李父接了女儿,他们开的车并不是自家的车,是一台蕊蕊不认识的但是一看就很贵的车,这车内饰尤其漂亮。李父根本不在意自己的女儿是不是谈恋爱了或者就像她的说说得真的是同学,他只是顺路接了蕊蕊,将她放到家里下车后,就与那“金镯儿叔叔”扬长而去。
把自己的行李拖到楼上,蕊蕊才发现自己没有家里的钥匙,而且家里的锁已经换成了指纹锁。
给李母打过电话后,蕊蕊就坐在自家的楼梯间里静静地等着。北方一月份正是数九寒冬,尽管单元门的密封性很好,还是有待着响的细微的冷风,钻的蕊蕊头疼。还好李母来得还算快,不然蕊蕊就准备要直接打车回爷爷奶奶家。
我讨厌这里的冬天。
蕊蕊屏蔽了家人,很不客气地发了一条朋友圈,附图是自己瞬间被风吹得硬邦邦的手,手指已经冻得有些发红。

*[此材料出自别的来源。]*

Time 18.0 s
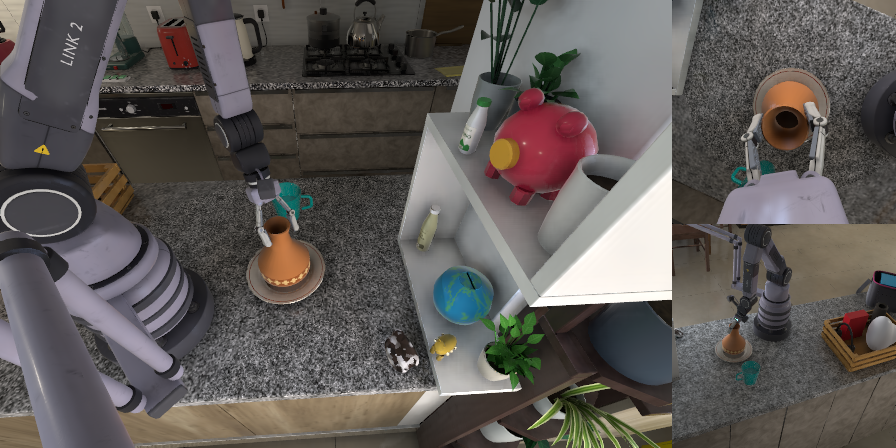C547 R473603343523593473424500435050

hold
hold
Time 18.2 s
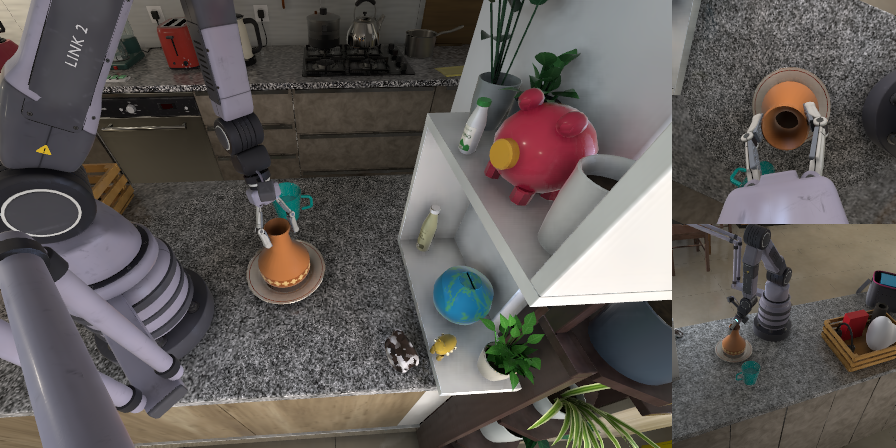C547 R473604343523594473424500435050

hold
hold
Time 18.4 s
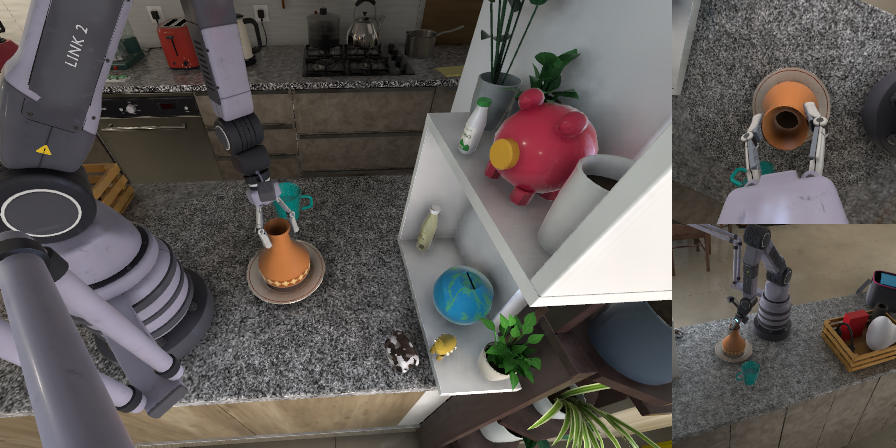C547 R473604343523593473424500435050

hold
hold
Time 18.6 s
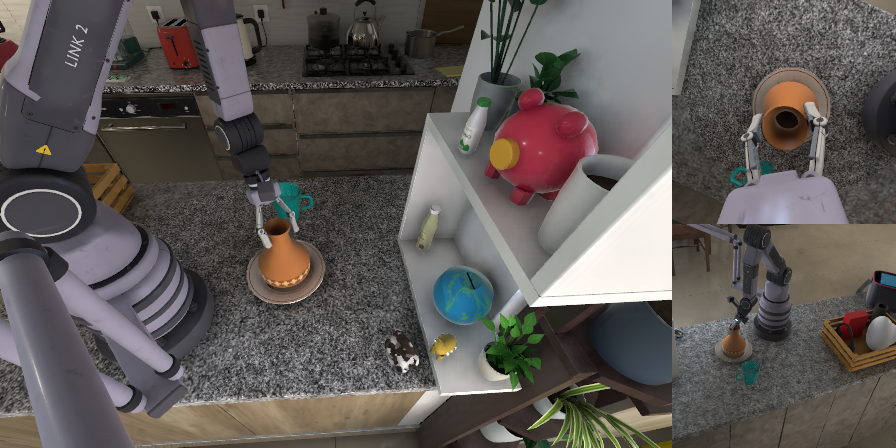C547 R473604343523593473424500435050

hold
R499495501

“哎呀,你怎么不去小区门口的超市等啊!真是个傻子。”李母打车赶来,看见蕊蕊的模样又心疼又生气。
“行李不太好来回搬。”
好不容易进了屋,蕊蕊刚想把行李拖到自己房间,就被李母有些难以言说的阻拦了。
“怎么了妈妈?”
李母已经穿上了围裙,她似乎有些不好意思启齿,明明手上还没沾水,两只手还在不停地在围裙上摩挲。